Contact: [email protected]

ORCID: 0009-0002-4317-5604

ISNI: 0000 0005 2645 6062

DOI: 10.5281/zenodo.17550366

Publication Date: 2025-11-07

Version: 1.0

Abstract: The realization of a room-temperature topological quantum computer using intrinsic quantum media is predicated on the successful engineering and validation of Fractional Chern Insulators (FCIs). This document presents a comprehensive, falsifiable research program to overcome the two primary barriers to this goal. The Temperature Gap—currently a two-orders-of-magnitude shortfall between the sub-meV energy scales of existing FCIs and the ~26 meV required for room-temperature operation—is addressed through a dual-engineering strategy. Concurrently, the Non-Abelian Statistics Gap—the lack of direct experimental proof that FCI quasiparticles possess non-commutative braiding statistics—is targeted with a definitive experimental protocol. By framing the challenge around testable hypotheses with explicit validation pathways, this work provides a structured, actionable blueprint for transitioning FCI research from fundamental discovery to applied technology.

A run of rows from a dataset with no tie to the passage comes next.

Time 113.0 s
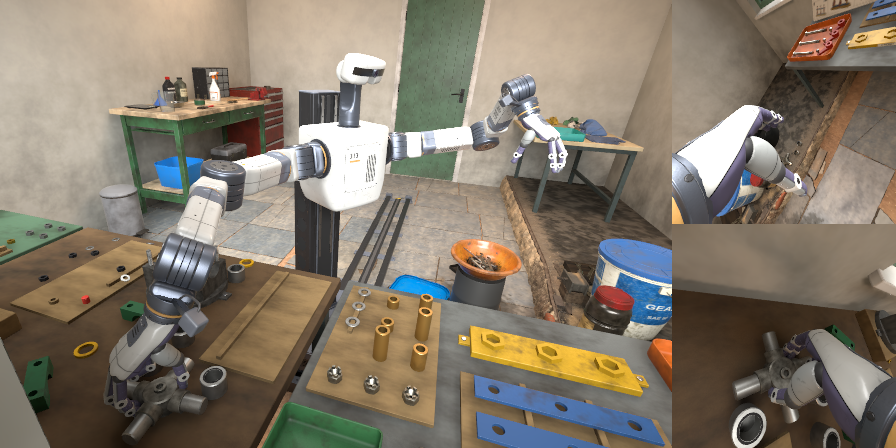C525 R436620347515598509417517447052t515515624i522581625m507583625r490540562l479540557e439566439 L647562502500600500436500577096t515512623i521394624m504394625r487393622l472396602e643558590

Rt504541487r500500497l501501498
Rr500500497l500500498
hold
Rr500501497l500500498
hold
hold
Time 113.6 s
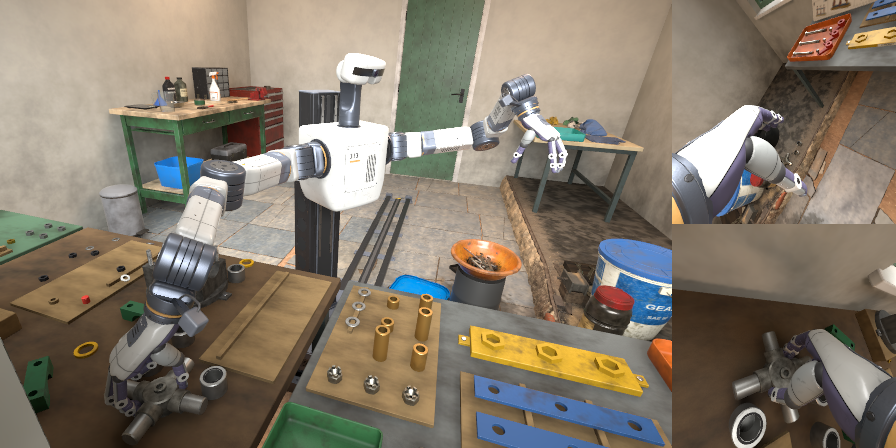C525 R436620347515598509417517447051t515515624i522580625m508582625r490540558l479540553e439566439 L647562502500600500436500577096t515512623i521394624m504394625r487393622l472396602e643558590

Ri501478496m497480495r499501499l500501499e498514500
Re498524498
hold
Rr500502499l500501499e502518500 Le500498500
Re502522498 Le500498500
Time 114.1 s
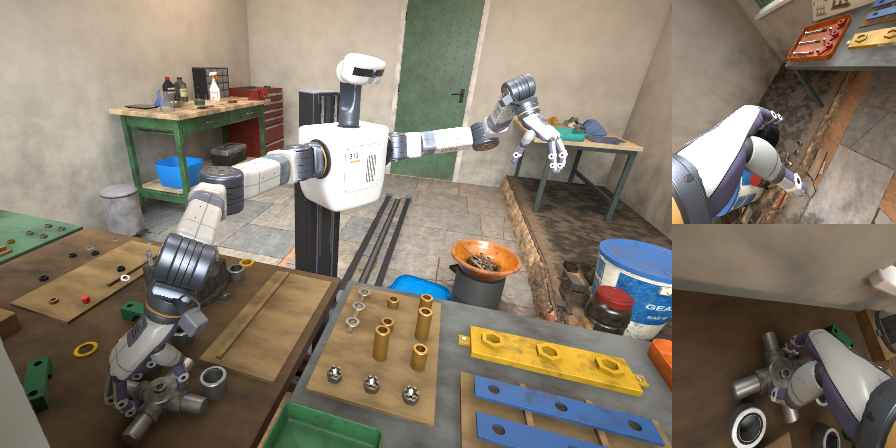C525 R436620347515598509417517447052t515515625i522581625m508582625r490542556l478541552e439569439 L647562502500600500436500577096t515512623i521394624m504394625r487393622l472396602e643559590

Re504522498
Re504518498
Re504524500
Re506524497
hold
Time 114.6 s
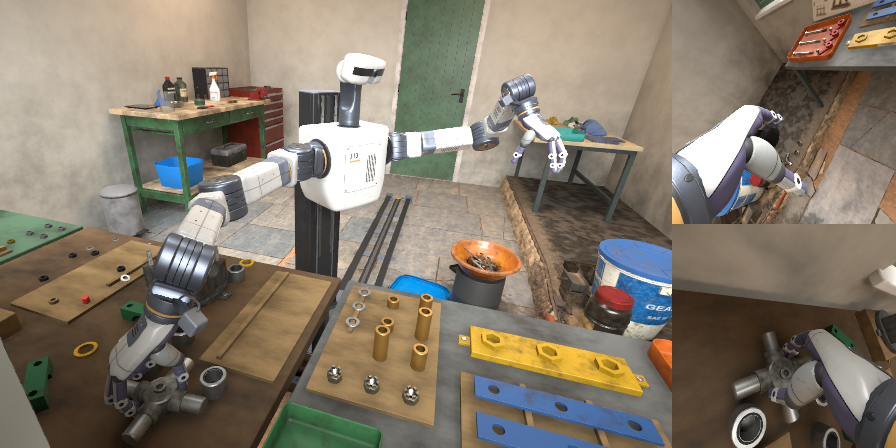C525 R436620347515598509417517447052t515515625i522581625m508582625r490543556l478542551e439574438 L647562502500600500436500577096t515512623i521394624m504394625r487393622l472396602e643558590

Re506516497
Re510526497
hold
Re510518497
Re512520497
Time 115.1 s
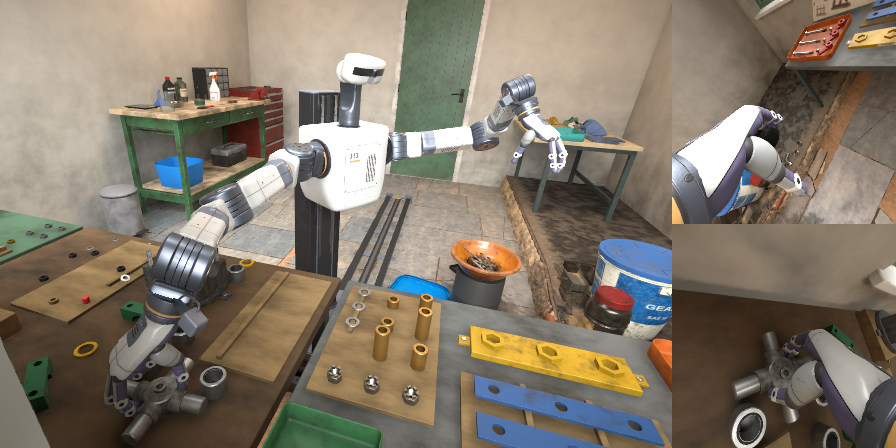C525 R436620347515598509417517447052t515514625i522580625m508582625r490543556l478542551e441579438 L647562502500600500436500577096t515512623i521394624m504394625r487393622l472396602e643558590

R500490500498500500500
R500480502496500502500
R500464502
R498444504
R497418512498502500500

Keywords: Topological Quantum Computation; Fractional Chern Insulator; Non-Abelian Anyons; Room-Temperature Quantum Computing; Quantum Materials Engineering; Dielectric Engineering; Strain Engineering; Fabry-Pérot Interferometry; Fibonacci Anyons; Topological Energy Gap

1.0 Foundational Principles of Fractional Chern Insulators (FCIs)

The leading experimental platform for realizing topological quantum computation in intrinsic quantum media is the Fractional Quantum Anomalous Hall Effect (FQAHE), a phenomenon also known as the Fractional Chern Insulator (FCI) state (Park et al., 2023); (Lu et al., 2024). This state of matter provides a zero-magnetic-field analogue to the Fractional Quantum Hall Effect (FQHE), offering a pathway to topological order without requiring large, power-intensive external magnets. The emergence of the FCI state is a direct consequence of strong electronic correlations, which become the dominant physical mechanism when the kinetic energy of electrons is effectively quenched within engineered, nearly flat electronic bands (Xie et al., 2025); (Zhou et al., 2023). The definitive empirical signature of this topological phase is the precise quantization of the Hall resistance to a fractional value of the von Klitzing constant, $R_{xy} = \frac{1}{\nu} \frac{h}{e^2}$, which occurs concurrently with a vanishing of the longitudinal resistance, $R_{xx} \to 0$ (Lu et al., 2024); (Park et al., 2023). Within this framework, specific fractional states that are theoretically predicted to host non-Abelian anyons, such as those at filling fractions of $\nu=2/3$ or $\nu=3/5$, are the primary candidates for building an intrinsically fault-tolerant quantum computer (Xie et al., 2025).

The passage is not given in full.